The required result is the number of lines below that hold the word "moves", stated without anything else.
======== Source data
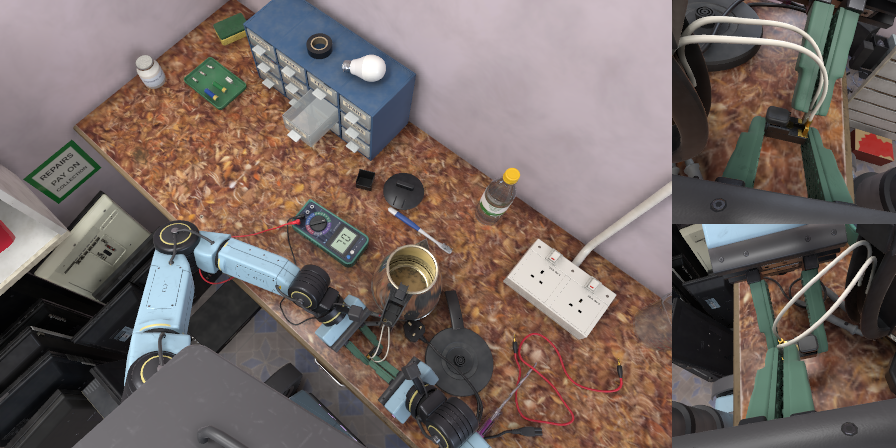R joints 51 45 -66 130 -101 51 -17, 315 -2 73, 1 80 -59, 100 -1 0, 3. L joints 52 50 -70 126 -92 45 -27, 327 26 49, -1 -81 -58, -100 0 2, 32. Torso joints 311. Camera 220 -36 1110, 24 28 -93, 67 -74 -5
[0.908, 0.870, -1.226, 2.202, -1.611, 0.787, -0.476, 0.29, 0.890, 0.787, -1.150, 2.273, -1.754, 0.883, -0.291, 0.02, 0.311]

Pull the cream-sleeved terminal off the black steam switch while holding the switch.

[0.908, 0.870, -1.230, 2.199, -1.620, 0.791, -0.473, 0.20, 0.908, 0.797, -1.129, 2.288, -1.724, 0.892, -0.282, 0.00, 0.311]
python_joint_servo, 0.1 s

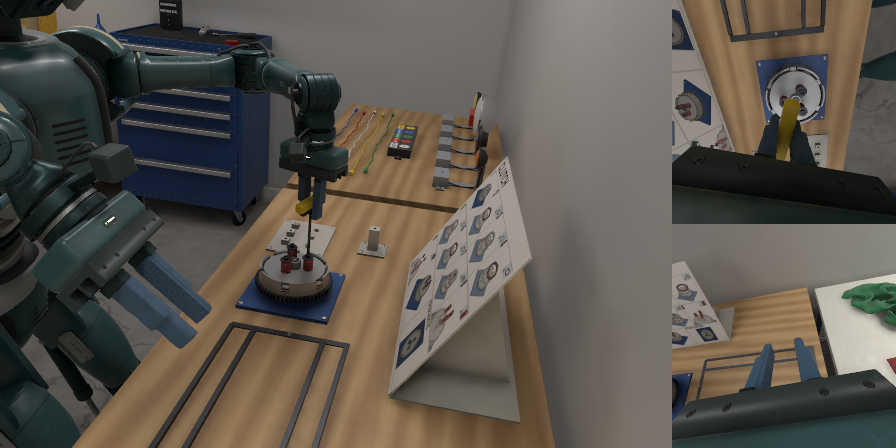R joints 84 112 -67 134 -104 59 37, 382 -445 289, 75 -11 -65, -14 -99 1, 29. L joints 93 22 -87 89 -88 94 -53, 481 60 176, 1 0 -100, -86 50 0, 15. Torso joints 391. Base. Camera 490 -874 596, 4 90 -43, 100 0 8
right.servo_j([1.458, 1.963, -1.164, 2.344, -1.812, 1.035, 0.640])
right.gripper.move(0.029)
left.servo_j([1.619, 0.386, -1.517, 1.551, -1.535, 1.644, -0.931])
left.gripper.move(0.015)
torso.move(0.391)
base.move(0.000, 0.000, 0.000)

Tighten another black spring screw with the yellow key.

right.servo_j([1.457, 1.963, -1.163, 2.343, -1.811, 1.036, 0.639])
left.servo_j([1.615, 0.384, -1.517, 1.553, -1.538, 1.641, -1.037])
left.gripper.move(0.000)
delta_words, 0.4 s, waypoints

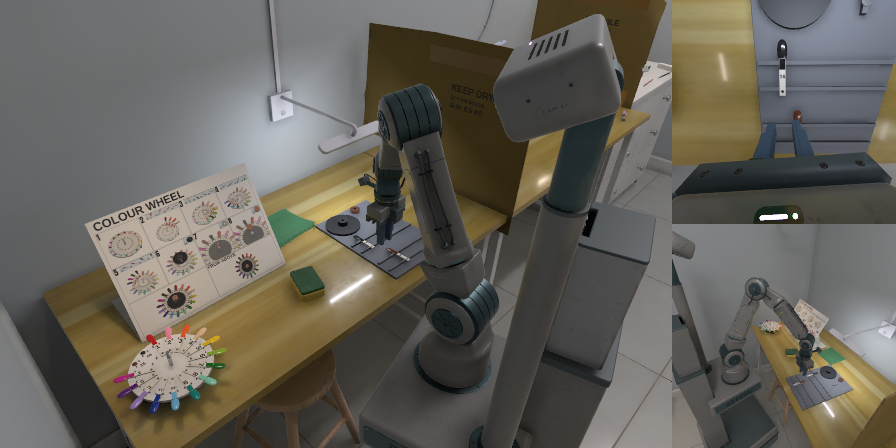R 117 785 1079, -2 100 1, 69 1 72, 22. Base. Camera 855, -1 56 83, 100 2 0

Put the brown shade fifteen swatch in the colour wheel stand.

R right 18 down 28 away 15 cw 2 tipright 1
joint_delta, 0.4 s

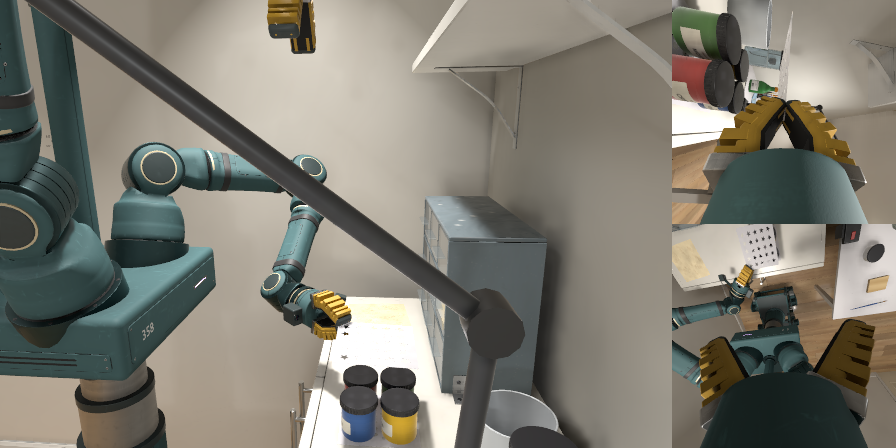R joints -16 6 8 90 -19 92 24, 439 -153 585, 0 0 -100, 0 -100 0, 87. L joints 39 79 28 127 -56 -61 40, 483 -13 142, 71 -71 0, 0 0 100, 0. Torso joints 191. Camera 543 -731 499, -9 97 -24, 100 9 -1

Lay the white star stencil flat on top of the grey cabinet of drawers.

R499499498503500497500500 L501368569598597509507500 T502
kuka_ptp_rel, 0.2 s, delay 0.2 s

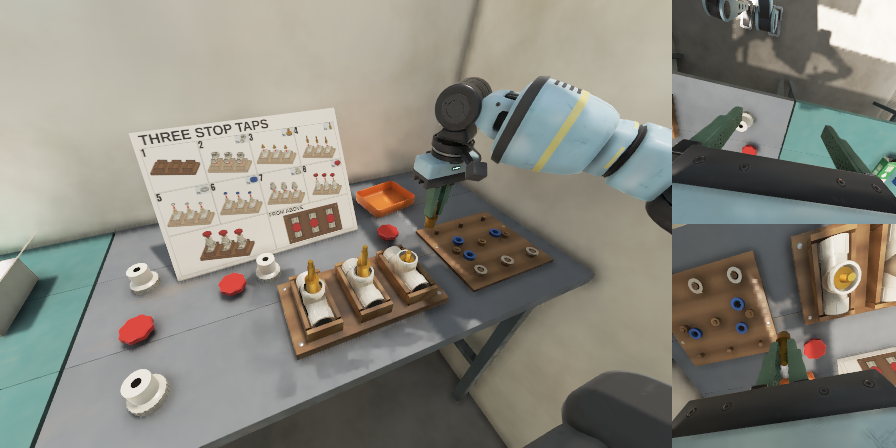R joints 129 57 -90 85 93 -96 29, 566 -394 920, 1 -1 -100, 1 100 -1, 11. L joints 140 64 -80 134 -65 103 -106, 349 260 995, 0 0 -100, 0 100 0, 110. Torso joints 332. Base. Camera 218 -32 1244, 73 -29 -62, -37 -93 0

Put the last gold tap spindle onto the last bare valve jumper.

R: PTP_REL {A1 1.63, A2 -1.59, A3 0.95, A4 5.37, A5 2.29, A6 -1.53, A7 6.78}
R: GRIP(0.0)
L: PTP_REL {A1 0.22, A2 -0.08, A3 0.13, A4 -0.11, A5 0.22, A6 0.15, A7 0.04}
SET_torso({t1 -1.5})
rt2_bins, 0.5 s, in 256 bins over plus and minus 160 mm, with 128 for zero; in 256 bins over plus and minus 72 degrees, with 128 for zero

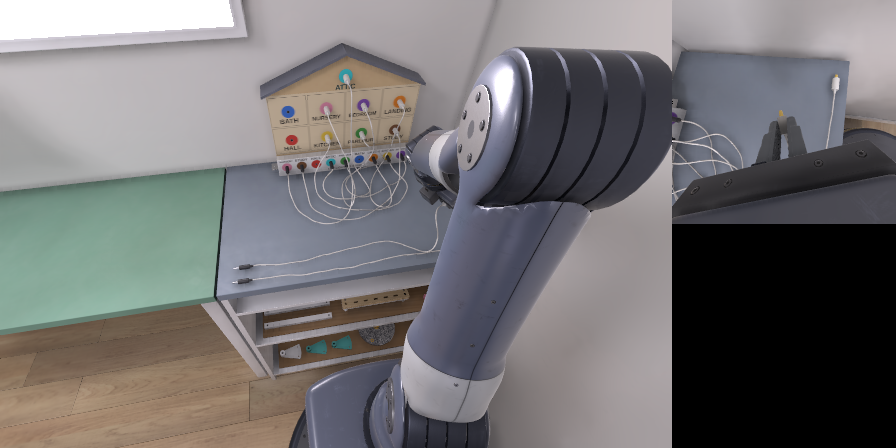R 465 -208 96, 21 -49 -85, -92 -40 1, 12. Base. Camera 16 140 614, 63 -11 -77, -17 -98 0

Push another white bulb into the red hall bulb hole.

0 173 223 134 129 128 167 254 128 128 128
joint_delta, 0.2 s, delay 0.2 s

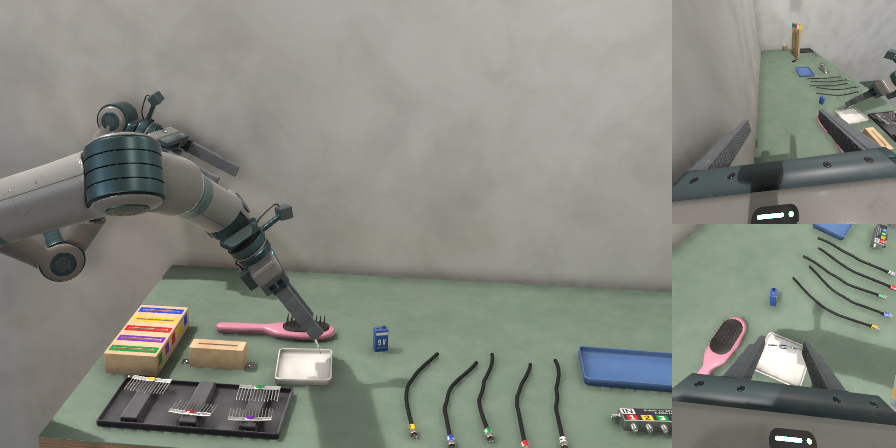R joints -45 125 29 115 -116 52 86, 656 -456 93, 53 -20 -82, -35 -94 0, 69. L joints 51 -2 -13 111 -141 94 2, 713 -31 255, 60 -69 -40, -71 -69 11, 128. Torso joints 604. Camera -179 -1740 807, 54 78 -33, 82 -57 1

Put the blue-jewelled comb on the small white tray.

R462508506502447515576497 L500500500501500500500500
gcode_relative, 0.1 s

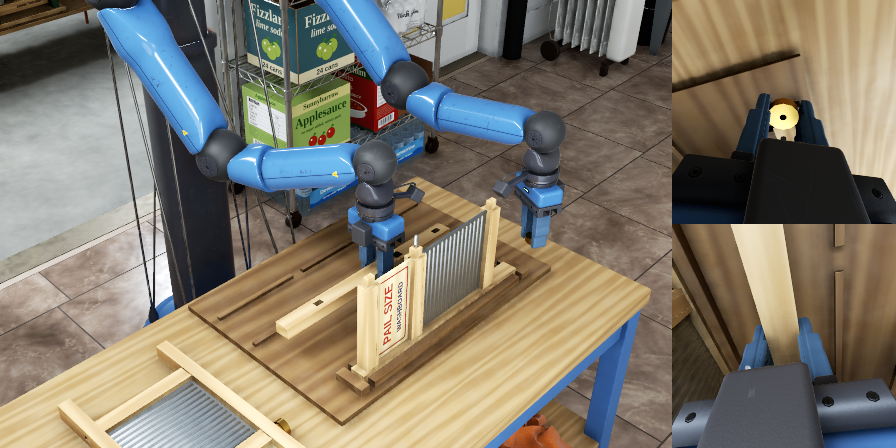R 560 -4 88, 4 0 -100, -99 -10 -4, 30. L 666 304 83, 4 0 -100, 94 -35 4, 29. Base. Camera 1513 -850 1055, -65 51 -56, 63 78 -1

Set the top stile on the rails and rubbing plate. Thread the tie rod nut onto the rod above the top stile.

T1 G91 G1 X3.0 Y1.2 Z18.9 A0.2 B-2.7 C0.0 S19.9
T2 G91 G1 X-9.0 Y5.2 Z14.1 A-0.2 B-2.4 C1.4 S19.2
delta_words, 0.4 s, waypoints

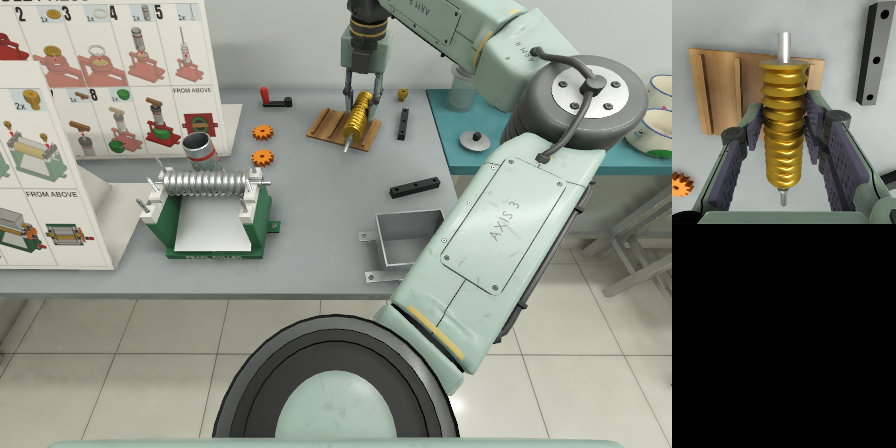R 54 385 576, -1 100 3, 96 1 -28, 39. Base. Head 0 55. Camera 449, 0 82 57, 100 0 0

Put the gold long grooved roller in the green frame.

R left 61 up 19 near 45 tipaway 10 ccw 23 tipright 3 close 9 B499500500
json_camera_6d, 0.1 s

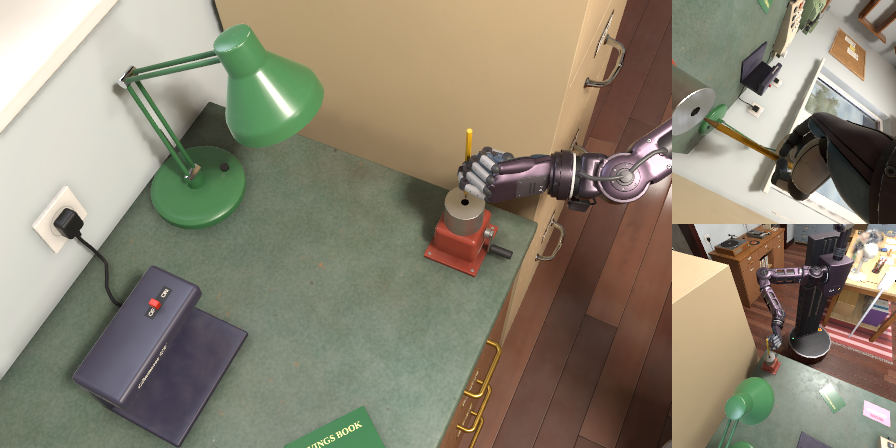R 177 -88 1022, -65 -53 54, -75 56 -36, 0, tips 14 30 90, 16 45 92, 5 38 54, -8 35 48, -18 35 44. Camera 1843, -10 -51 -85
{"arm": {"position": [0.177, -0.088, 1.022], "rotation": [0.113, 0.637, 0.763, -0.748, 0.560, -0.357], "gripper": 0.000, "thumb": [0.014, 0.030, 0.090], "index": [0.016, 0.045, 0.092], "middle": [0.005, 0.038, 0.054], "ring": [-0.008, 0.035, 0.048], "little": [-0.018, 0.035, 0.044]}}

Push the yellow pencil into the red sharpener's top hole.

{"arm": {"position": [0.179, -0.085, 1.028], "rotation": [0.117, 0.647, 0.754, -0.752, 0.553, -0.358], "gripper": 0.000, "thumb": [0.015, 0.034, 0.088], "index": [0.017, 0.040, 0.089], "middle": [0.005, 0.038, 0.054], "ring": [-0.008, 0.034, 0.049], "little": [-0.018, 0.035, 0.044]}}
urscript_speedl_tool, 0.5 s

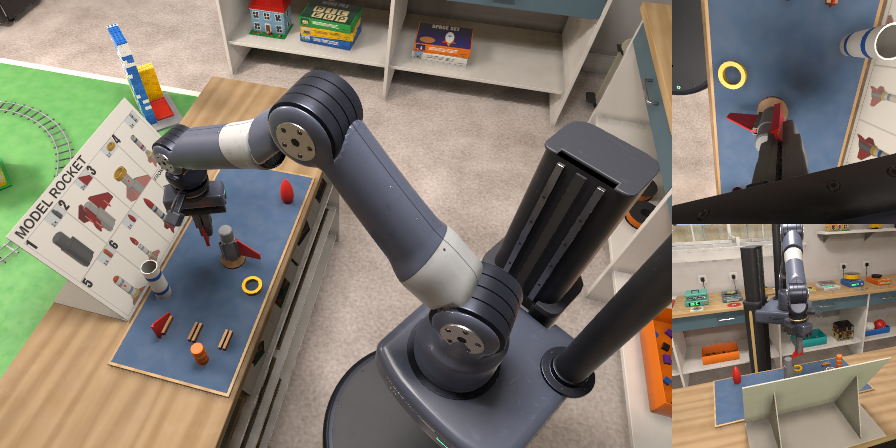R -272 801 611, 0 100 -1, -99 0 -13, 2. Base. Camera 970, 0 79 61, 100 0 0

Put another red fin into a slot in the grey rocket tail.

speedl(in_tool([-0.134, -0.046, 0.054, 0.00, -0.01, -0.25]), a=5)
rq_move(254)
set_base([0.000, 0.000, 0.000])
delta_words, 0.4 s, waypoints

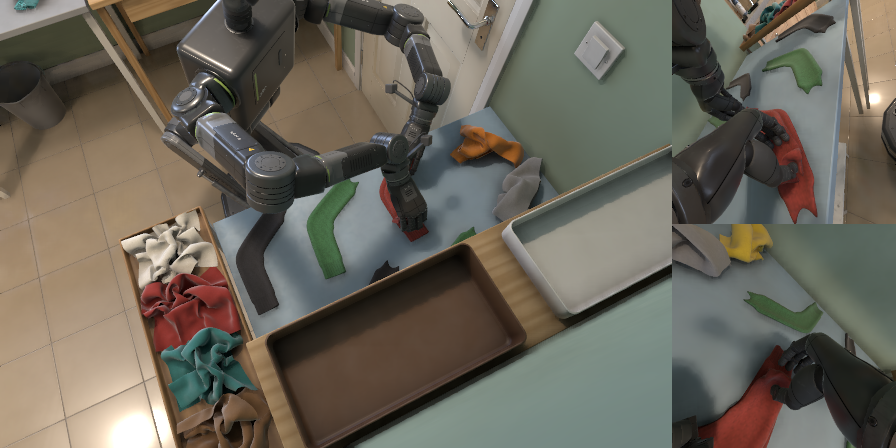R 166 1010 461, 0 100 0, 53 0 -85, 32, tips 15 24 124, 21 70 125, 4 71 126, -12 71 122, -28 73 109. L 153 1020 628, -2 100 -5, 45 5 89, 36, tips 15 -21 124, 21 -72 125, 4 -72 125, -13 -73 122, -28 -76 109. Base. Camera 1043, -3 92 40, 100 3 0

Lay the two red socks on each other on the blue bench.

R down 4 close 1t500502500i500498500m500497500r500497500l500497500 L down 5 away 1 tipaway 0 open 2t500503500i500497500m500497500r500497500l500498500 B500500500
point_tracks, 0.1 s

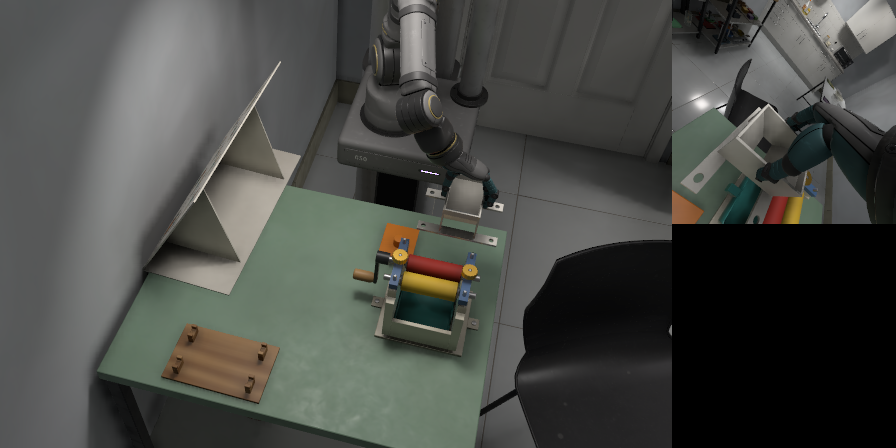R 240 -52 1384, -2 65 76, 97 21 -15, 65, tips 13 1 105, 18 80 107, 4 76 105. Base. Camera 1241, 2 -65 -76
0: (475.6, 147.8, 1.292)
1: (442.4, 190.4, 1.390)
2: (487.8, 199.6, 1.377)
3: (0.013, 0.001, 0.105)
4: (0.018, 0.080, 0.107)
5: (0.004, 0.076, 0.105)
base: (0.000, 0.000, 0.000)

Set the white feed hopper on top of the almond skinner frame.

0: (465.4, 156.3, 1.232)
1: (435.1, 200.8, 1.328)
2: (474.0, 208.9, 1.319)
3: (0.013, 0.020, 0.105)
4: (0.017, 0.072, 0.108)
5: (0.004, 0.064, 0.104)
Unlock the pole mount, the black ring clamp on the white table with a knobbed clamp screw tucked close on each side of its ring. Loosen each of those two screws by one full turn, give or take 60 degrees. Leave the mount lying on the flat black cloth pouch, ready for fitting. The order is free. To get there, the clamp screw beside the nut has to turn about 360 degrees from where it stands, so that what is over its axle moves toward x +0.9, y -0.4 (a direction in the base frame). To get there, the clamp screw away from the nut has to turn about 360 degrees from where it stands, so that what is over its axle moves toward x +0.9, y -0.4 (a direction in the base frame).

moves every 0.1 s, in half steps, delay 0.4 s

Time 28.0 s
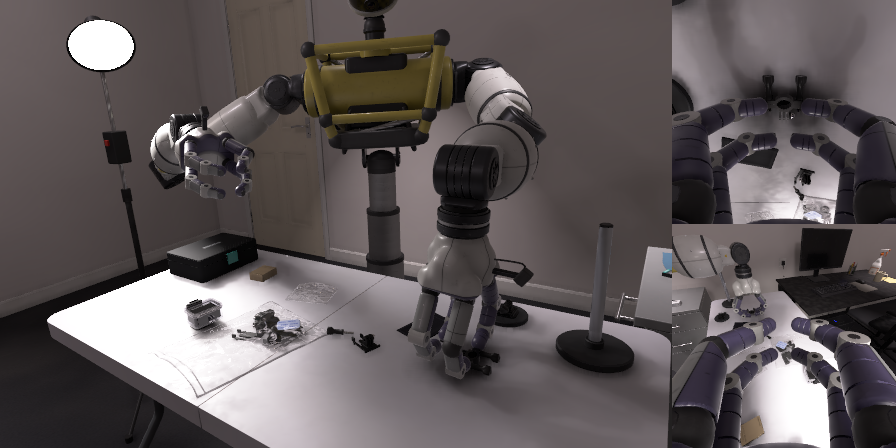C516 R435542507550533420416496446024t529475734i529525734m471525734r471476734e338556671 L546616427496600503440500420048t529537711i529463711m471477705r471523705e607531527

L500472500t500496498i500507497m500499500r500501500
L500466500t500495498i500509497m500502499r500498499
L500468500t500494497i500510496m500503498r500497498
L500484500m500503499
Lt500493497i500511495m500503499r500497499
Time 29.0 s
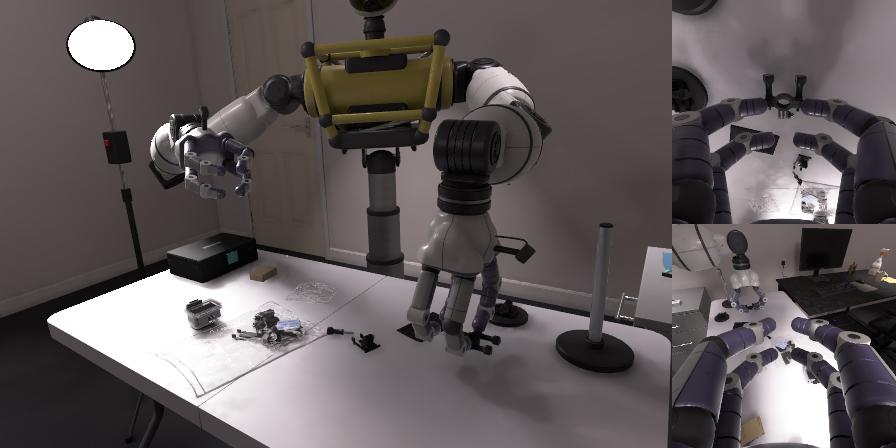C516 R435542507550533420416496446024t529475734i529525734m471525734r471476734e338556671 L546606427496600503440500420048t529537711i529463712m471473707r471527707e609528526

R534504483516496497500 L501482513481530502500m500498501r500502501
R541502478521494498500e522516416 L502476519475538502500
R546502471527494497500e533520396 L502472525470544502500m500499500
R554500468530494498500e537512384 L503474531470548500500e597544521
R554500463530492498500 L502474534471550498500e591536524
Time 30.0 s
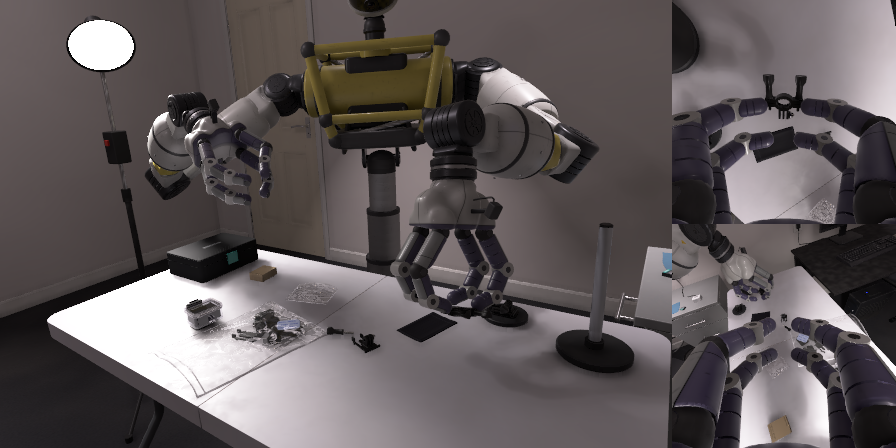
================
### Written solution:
2